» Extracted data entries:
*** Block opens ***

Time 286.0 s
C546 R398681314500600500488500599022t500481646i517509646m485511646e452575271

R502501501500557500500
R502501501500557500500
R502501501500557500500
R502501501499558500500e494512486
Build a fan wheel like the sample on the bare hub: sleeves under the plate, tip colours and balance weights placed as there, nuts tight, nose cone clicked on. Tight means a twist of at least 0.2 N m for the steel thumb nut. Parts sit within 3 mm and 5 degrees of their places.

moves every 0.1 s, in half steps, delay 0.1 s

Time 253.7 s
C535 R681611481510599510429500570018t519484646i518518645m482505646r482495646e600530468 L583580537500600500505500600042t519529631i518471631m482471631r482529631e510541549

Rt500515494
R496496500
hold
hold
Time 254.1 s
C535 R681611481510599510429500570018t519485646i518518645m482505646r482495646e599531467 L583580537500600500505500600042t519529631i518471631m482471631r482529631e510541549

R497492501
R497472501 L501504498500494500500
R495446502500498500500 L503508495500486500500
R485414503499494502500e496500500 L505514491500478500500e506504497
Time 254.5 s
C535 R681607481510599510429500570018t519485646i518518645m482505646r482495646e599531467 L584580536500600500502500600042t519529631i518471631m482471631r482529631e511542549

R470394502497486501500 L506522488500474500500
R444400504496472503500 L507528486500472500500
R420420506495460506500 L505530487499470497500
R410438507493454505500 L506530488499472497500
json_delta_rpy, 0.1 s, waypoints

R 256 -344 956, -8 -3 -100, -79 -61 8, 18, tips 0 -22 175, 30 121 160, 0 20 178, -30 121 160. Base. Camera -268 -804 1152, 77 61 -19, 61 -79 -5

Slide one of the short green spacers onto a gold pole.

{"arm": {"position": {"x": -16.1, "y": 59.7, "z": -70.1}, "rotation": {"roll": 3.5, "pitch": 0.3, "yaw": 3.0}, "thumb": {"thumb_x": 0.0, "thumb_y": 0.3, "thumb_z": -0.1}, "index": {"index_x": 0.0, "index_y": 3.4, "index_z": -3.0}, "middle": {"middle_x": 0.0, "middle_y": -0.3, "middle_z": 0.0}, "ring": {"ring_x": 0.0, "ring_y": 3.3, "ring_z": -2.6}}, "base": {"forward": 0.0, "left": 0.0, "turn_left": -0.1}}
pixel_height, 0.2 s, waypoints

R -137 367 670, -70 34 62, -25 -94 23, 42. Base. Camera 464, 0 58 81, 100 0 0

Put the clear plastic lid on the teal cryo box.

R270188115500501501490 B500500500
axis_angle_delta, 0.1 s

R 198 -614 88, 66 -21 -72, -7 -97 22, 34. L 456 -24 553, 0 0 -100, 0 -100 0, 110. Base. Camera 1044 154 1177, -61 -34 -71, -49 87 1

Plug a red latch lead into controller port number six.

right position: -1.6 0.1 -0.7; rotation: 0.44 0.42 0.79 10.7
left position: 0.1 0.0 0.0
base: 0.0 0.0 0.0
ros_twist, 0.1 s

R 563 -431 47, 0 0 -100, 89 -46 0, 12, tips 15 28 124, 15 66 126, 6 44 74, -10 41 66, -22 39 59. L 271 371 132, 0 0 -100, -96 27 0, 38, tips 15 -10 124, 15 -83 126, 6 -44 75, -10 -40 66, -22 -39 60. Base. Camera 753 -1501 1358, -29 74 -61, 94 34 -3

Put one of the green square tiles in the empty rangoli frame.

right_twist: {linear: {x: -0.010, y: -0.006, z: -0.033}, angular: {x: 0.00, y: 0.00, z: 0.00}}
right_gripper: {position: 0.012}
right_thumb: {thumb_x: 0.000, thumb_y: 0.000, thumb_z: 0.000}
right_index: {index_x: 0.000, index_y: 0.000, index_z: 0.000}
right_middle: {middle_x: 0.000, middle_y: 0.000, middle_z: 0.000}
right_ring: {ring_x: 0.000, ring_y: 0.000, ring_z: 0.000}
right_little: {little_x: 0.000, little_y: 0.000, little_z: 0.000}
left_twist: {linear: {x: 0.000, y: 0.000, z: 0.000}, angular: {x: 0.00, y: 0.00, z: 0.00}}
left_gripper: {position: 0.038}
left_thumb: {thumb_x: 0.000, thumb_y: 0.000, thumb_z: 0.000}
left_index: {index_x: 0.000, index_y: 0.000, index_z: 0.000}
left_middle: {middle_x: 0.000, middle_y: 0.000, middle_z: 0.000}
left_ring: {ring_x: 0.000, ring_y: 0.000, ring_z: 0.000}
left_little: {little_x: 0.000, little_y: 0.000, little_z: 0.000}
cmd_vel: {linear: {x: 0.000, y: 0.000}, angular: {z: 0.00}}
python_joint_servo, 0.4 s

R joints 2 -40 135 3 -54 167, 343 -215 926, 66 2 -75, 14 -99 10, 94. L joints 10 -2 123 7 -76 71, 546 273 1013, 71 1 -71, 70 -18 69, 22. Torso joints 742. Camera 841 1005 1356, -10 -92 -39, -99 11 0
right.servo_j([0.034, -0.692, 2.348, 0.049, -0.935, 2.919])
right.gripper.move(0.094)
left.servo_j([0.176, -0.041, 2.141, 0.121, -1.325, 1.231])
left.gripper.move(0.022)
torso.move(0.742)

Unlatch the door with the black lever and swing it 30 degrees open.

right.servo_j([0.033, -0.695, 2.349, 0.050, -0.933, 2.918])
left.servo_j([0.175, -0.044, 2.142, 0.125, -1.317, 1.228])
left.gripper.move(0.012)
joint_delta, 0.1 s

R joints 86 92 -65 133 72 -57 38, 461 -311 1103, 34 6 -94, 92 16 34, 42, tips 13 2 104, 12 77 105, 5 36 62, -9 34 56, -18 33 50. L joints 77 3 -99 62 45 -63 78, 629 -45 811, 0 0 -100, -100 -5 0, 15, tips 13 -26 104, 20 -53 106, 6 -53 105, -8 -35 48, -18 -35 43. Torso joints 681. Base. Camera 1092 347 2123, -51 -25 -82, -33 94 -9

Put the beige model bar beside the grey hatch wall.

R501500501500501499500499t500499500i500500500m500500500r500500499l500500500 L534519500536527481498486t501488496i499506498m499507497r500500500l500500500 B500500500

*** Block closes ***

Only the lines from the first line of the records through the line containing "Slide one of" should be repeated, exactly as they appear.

Time 286.0 s
C546 R398681314500600500488500599022t500481646i517509646m485511646e452575271

R502501501500557500500
R502501501500557500500
R502501501500557500500
R502501501499558500500e494512486
Build a fan wheel like the sample on the bare hub: sleeves under the plate, tip colours and balance weights placed as there, nuts tight, nose cone clicked on. Tight means a twist of at least 0.2 N m for the steel thumb nut. Parts sit within 3 mm and 5 degrees of their places.

moves every 0.1 s, in half steps, delay 0.1 s

Time 253.7 s
C535 R681611481510599510429500570018t519484646i518518645m482505646r482495646e600530468 L583580537500600500505500600042t519529631i518471631m482471631r482529631e510541549

Rt500515494
R496496500
hold
hold
Time 254.1 s
C535 R681611481510599510429500570018t519485646i518518645m482505646r482495646e599531467 L583580537500600500505500600042t519529631i518471631m482471631r482529631e510541549

R497492501
R497472501 L501504498500494500500
R495446502500498500500 L503508495500486500500
R485414503499494502500e496500500 L505514491500478500500e506504497
Time 254.5 s
C535 R681607481510599510429500570018t519485646i518518645m482505646r482495646e599531467 L584580536500600500502500600042t519529631i518471631m482471631r482529631e511542549

R470394502497486501500 L506522488500474500500
R444400504496472503500 L507528486500472500500
R420420506495460506500 L505530487499470497500
R410438507493454505500 L506530488499472497500
json_delta_rpy, 0.1 s, waypoints

R 256 -344 956, -8 -3 -100, -79 -61 8, 18, tips 0 -22 175, 30 121 160, 0 20 178, -30 121 160. Base. Camera -268 -804 1152, 77 61 -19, 61 -79 -5

Slide one of the short green spacers onto a gold pole.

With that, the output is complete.